Era una expectativa enorme y una exigencia exagerada, lo comprendo ahora. Pero, después de todo: ¿no habían sido los católicos Robert Schuman, Konrad Adenauer y Alcide de Gasperi impulsores, e impulsores principales, del proceso que llevó a la unidad política europea? ¿O es el proyecto de una autoridad pública mundial más utópico que el sueño schumaniano-adenaueriano-degasperiano de una Europa unida después de las guerras más devastadoras y de los genocidios más demenciales de la Historia mundial?
Vanas esperanzas. De los dos Bergoglios, el líder universalista capaz de acercar a la idea de la unidad política de la humanidad a millones de creyentes y el politiquero parroquial hábil para conciliar lo peor del peronismo, la segunda versión predominó. Santa Marta se convirtió así, poco a poco, en una nueva Puerta de Hierro.

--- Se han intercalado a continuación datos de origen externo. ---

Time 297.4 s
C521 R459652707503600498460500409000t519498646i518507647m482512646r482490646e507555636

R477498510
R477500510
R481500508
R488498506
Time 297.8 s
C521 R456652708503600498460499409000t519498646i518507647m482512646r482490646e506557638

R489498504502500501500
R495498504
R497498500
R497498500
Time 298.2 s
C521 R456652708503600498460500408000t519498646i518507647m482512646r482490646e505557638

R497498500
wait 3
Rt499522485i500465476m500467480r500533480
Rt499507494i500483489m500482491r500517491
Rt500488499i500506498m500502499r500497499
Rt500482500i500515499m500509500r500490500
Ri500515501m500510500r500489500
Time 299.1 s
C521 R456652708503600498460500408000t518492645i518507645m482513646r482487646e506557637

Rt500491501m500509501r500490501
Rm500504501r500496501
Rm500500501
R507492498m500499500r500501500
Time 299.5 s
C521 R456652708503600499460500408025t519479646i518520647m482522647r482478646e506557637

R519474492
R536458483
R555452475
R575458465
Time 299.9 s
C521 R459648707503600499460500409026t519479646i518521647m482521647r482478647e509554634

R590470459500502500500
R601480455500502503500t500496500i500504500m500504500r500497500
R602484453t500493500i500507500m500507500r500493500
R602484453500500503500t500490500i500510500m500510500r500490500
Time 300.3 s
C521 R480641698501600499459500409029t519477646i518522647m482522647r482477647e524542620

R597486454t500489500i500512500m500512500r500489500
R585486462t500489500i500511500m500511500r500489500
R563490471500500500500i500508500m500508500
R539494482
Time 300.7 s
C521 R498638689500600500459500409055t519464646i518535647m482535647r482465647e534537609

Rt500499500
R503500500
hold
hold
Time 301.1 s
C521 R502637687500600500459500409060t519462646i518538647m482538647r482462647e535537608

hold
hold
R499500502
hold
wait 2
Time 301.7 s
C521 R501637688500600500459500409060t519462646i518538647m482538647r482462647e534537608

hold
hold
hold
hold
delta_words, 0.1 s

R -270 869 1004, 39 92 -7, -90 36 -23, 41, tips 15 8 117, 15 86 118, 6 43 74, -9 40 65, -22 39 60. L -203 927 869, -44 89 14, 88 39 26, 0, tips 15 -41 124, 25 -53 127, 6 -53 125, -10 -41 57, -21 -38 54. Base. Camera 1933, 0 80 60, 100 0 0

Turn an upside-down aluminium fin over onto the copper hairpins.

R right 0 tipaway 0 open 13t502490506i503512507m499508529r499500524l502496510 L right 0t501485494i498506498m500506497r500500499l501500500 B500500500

No sé decir cuándo fue que le perdí la paciencia a Bergoglio. ¿Con las cartas y el crucifijo para Hebe y Milagro Sala? ¿Con la Cámpora entregándole un mate y Cristina enseñándole a usarlo; nada menos que a él, un porteño nacido y criado en la barriada de San José de Flores? ¿Con el desfile de los caballos Suárez, los Duhaldes y Menems, los Morenos, los oportunistas y rosqueros de toda laya que asistieron a la Puerta de Hierro vaticana y se fueron con la foto prometida, mientras eran rechazadas Margarita Barrientos y la esposa de Leopoldo López? ¿Con su visita a Fidel y su negativa a recibir a sus víctimas, las Damas de Blanco? ¿Con su «mediación» en el conflicto venezolano, fundamental para garantizarle el tiempo que necesitaba a Maduro y su tiranía? ¿Con su aval al cura pedófilo chileno? ¿Con los institutos de estadística vaticanos siempre gritando las malas noticias locales y haciendo prudente mutis por el foro ante cada mejora de la situación? ¿Con sus desplantes al presidente elegido por los argentinos? ¿Con las operaciones destituyentes de los Vera y los Grabois?
La lista es larga, y la paciencia se ha acabado. No la mía, que no cuenta por al menos tres razones: por mi relativa insignificancia política, porque soy laico y agnóstico, y porque me considero ateo a toda forma de sometimiento de un mandato supuestamente divino a las urgencias del poder terrenal. La paciencia que se ha acabado, según creo, no es la mía. Es la paciencia de millones de argentinos que un día compartieron la esperanza en un Papa más atento a los problemas del mundo que al futuro político de sus hijos y entenados; un Papa más parecido al Cristo que a un general exiliado; un Papa que ayudara a cerrar la grieta en vez de pararse en un lado de ella con una pala en la mano; un Papa con los ojos puestos en el futuro de siete mil millones de seres humanos y no el operador de una modesta disputa parroquial.